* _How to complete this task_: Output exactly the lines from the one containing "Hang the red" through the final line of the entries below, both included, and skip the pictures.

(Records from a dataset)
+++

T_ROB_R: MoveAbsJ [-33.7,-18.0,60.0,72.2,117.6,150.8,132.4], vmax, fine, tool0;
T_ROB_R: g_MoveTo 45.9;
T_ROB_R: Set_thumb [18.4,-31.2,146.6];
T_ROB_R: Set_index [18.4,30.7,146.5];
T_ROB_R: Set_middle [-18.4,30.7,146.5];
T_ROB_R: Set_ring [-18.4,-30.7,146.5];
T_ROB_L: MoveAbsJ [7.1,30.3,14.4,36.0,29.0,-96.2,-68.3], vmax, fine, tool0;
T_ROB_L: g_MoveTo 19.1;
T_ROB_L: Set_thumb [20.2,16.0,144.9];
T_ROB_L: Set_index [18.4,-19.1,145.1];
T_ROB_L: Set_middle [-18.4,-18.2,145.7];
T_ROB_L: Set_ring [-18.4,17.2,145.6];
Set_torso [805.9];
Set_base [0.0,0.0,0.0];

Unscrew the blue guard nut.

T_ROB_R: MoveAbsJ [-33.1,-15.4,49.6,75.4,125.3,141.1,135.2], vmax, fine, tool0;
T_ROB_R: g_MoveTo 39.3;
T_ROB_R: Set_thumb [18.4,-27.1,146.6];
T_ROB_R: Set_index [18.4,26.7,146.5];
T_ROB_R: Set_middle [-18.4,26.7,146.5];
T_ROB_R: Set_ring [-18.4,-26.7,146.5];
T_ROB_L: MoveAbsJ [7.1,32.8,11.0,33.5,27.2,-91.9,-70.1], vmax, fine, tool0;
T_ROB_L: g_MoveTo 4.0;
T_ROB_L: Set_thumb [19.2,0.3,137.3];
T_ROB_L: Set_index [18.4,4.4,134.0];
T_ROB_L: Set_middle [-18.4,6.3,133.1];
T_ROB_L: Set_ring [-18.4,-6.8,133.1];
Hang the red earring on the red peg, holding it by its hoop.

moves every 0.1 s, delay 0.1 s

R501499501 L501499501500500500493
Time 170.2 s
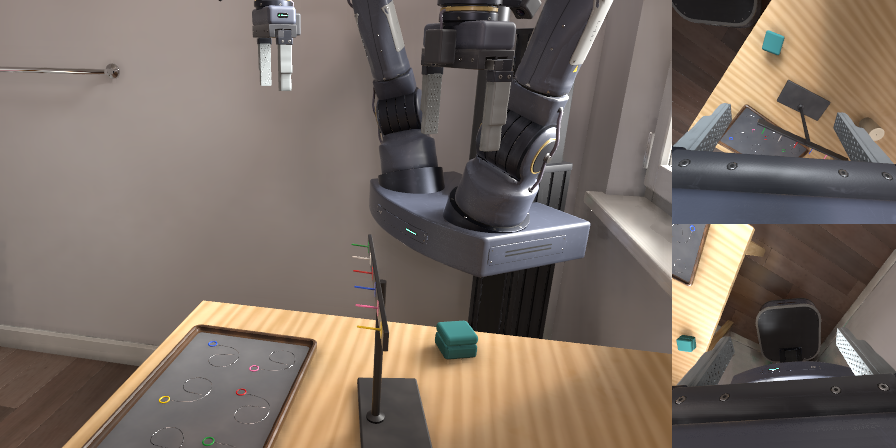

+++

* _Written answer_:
Hang the red earring on the red peg, holding it by its hoop.

moves every 0.1 s, delay 0.1 s

R501499501 L501499501500500500493
Time 170.2 s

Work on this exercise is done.